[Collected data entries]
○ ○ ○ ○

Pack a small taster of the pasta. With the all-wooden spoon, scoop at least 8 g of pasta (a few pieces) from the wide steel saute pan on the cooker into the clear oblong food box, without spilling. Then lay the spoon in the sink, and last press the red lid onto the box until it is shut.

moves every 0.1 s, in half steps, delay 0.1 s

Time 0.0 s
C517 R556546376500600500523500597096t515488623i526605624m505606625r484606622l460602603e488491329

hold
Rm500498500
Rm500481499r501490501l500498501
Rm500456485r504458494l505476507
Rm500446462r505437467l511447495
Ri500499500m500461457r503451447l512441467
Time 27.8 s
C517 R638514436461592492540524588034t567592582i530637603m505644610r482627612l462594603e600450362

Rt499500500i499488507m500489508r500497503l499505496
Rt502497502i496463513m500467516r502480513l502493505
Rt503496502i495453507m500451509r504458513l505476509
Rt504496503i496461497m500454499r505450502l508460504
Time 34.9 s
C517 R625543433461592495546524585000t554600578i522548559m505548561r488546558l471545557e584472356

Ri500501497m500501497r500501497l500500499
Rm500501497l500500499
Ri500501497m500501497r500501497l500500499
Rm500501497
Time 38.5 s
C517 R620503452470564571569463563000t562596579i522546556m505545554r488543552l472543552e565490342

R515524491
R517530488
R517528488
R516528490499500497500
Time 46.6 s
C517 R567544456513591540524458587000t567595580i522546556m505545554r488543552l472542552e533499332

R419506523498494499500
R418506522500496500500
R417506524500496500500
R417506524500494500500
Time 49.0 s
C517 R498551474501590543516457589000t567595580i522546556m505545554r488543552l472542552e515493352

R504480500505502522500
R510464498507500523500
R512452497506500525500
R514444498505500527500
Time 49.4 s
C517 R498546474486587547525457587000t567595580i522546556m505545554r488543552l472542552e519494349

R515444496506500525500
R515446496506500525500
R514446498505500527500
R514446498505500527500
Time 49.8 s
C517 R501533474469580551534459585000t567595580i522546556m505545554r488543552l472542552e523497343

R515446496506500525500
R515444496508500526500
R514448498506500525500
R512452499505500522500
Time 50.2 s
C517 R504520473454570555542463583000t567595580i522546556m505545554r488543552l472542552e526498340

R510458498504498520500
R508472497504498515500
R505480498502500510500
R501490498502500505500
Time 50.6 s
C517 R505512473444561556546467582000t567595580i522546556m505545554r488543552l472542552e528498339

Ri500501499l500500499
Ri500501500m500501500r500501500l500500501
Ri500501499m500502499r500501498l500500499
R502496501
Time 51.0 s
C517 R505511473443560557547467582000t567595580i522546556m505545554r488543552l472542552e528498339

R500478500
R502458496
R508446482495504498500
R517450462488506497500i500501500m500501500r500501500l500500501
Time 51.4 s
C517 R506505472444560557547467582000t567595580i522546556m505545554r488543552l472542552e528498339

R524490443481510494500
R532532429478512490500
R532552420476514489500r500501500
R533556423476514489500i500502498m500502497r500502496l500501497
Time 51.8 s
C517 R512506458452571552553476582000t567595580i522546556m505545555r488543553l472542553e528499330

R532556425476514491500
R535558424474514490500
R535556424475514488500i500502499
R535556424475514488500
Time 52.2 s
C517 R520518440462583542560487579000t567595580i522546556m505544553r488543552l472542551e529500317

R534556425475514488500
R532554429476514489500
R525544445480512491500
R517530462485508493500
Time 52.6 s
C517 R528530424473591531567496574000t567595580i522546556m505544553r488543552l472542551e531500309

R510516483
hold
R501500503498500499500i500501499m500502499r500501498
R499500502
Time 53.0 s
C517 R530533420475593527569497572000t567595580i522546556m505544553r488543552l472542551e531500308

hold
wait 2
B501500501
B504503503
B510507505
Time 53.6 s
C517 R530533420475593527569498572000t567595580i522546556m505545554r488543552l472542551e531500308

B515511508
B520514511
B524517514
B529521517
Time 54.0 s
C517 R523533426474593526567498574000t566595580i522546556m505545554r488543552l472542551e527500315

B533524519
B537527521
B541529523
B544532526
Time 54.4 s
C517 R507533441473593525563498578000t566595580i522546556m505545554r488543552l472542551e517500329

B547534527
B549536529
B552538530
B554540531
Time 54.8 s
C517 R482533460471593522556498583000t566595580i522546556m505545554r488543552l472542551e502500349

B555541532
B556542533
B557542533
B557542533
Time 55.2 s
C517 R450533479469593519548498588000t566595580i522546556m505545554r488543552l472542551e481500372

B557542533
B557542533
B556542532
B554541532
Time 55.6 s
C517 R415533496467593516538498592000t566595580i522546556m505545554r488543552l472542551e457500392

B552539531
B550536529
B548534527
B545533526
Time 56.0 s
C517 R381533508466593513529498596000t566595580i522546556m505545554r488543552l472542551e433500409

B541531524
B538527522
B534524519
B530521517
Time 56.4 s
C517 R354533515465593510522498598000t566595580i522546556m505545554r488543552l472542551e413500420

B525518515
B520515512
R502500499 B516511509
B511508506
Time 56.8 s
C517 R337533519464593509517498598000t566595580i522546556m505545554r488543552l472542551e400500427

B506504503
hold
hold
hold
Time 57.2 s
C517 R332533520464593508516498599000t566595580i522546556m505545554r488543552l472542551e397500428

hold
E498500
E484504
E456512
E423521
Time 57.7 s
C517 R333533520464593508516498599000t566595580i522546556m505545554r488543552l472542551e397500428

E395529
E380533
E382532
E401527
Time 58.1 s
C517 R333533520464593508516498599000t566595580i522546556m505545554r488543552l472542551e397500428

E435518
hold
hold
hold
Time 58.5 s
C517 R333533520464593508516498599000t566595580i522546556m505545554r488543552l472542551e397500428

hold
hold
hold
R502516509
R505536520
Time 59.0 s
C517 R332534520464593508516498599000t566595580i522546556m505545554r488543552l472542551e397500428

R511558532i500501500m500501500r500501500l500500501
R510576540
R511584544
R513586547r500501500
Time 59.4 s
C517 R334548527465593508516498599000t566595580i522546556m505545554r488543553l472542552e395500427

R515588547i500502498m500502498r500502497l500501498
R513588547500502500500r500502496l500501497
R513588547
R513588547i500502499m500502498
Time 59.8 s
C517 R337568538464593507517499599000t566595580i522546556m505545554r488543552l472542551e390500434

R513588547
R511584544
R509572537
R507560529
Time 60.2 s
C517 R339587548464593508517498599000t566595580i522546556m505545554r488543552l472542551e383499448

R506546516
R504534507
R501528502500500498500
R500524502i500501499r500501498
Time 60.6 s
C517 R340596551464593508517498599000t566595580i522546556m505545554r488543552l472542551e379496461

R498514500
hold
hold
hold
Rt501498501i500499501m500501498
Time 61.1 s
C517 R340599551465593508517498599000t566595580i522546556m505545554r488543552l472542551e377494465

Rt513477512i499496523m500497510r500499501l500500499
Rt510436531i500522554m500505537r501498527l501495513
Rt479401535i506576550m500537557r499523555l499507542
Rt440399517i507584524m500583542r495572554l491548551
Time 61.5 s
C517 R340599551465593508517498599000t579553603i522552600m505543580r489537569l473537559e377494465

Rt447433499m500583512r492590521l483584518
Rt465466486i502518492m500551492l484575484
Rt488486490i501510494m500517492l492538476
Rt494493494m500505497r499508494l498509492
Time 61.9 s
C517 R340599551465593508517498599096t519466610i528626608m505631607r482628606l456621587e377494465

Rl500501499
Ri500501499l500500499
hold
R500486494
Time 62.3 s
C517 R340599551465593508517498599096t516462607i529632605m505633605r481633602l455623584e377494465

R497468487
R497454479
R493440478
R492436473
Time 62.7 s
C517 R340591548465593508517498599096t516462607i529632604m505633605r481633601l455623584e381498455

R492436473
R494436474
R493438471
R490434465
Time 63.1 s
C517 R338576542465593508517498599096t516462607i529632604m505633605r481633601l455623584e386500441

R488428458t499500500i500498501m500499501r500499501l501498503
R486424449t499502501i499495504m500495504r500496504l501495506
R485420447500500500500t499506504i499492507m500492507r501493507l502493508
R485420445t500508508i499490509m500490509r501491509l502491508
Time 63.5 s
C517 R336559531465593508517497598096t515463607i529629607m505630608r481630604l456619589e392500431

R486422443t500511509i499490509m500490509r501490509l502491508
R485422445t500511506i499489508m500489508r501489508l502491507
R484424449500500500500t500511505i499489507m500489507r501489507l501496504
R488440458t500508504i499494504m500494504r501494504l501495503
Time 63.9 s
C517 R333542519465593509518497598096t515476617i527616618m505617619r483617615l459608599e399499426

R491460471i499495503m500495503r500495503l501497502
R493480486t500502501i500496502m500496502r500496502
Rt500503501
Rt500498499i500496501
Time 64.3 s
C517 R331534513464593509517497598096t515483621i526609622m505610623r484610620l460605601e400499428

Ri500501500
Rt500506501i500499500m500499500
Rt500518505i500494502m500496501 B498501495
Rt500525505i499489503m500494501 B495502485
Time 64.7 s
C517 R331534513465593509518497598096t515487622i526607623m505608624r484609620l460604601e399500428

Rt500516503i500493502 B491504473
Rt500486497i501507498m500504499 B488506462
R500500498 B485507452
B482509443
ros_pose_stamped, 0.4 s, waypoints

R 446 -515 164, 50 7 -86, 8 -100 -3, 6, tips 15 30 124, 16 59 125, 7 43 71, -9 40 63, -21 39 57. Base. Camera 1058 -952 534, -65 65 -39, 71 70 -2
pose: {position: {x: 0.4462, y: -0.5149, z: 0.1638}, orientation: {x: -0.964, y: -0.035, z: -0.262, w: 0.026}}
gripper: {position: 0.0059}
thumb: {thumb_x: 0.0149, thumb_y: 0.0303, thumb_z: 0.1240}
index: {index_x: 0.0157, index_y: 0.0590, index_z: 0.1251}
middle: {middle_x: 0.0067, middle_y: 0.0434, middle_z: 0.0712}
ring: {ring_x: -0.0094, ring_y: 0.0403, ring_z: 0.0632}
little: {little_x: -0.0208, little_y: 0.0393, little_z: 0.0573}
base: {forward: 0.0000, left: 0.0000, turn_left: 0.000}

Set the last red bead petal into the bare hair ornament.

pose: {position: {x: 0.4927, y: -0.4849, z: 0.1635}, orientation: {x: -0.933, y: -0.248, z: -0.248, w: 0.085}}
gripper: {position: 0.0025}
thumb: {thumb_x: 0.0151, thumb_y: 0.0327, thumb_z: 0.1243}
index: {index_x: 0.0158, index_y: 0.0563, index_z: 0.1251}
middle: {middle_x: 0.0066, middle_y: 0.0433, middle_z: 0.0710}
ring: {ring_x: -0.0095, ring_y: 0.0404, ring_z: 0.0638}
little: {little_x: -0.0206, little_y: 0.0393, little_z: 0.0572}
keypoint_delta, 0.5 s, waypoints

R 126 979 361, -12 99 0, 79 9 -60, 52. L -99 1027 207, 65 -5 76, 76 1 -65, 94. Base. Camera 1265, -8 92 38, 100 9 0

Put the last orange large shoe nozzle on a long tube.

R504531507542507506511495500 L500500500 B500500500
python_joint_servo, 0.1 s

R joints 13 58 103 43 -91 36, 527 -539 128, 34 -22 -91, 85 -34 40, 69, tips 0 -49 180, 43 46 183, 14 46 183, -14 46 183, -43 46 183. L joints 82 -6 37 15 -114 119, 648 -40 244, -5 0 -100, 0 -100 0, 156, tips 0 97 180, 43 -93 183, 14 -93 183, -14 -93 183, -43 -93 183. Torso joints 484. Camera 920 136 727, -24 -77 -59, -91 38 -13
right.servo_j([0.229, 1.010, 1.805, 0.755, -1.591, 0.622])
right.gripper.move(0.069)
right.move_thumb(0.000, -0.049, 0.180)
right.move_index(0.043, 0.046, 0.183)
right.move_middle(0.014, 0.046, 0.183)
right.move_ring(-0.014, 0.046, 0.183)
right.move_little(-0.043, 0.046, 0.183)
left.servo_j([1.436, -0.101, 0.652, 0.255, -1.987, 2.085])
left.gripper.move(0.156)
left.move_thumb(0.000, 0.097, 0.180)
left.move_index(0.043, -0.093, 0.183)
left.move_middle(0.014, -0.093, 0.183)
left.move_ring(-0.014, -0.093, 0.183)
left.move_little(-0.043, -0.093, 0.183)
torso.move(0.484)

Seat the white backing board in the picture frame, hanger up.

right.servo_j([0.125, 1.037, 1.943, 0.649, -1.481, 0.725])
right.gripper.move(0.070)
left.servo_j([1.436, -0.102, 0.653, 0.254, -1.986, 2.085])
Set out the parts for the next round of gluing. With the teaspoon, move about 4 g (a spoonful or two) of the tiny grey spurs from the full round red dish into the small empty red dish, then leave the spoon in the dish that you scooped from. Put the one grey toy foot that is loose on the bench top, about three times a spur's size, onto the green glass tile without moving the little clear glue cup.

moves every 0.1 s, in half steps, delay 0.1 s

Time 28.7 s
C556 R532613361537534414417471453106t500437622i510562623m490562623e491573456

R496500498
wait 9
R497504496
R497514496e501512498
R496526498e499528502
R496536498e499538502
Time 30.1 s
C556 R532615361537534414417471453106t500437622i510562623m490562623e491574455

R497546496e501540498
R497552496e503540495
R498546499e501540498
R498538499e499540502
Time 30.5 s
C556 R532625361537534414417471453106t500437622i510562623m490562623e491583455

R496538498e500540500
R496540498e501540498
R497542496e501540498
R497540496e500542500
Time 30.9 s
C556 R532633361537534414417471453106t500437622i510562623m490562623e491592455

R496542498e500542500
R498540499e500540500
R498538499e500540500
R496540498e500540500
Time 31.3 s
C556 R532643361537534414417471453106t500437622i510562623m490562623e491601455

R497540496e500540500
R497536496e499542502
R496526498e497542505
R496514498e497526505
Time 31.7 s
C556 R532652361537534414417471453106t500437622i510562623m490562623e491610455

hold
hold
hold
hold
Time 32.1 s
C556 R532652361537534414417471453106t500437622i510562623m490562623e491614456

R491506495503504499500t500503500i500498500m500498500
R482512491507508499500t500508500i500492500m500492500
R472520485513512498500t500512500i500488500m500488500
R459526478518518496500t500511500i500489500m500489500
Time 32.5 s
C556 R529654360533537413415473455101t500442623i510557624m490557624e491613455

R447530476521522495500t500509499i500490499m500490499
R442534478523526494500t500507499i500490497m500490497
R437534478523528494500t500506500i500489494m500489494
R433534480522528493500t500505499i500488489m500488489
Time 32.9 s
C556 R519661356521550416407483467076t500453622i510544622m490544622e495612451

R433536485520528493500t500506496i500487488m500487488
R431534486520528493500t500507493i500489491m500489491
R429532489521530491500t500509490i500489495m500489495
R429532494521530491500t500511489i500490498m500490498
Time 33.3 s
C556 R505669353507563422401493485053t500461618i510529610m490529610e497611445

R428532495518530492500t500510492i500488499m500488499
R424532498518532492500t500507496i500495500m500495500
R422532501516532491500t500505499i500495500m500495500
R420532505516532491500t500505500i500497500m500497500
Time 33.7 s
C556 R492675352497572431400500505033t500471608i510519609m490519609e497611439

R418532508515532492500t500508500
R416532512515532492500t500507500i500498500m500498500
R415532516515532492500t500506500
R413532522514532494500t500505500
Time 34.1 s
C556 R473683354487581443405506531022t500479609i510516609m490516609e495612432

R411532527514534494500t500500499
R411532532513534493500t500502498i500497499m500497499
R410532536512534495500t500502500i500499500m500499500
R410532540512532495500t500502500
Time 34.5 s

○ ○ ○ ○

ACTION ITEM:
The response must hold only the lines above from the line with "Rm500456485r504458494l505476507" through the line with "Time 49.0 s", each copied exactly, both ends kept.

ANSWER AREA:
Rm500456485r504458494l505476507
Rm500446462r505437467l511447495
Ri500499500m500461457r503451447l512441467
Time 27.8 s
C517 R638514436461592492540524588034t567592582i530637603m505644610r482627612l462594603e600450362

Rt499500500i499488507m500489508r500497503l499505496
Rt502497502i496463513m500467516r502480513l502493505
Rt503496502i495453507m500451509r504458513l505476509
Rt504496503i496461497m500454499r505450502l508460504
Time 34.9 s
C517 R625543433461592495546524585000t554600578i522548559m505548561r488546558l471545557e584472356

Ri500501497m500501497r500501497l500500499
Rm500501497l500500499
Ri500501497m500501497r500501497l500500499
Rm500501497
Time 38.5 s
C517 R620503452470564571569463563000t562596579i522546556m505545554r488543552l472543552e565490342

R515524491
R517530488
R517528488
R516528490499500497500
Time 46.6 s
C517 R567544456513591540524458587000t567595580i522546556m505545554r488543552l472542552e533499332

R419506523498494499500
R418506522500496500500
R417506524500496500500
R417506524500494500500
Time 49.0 s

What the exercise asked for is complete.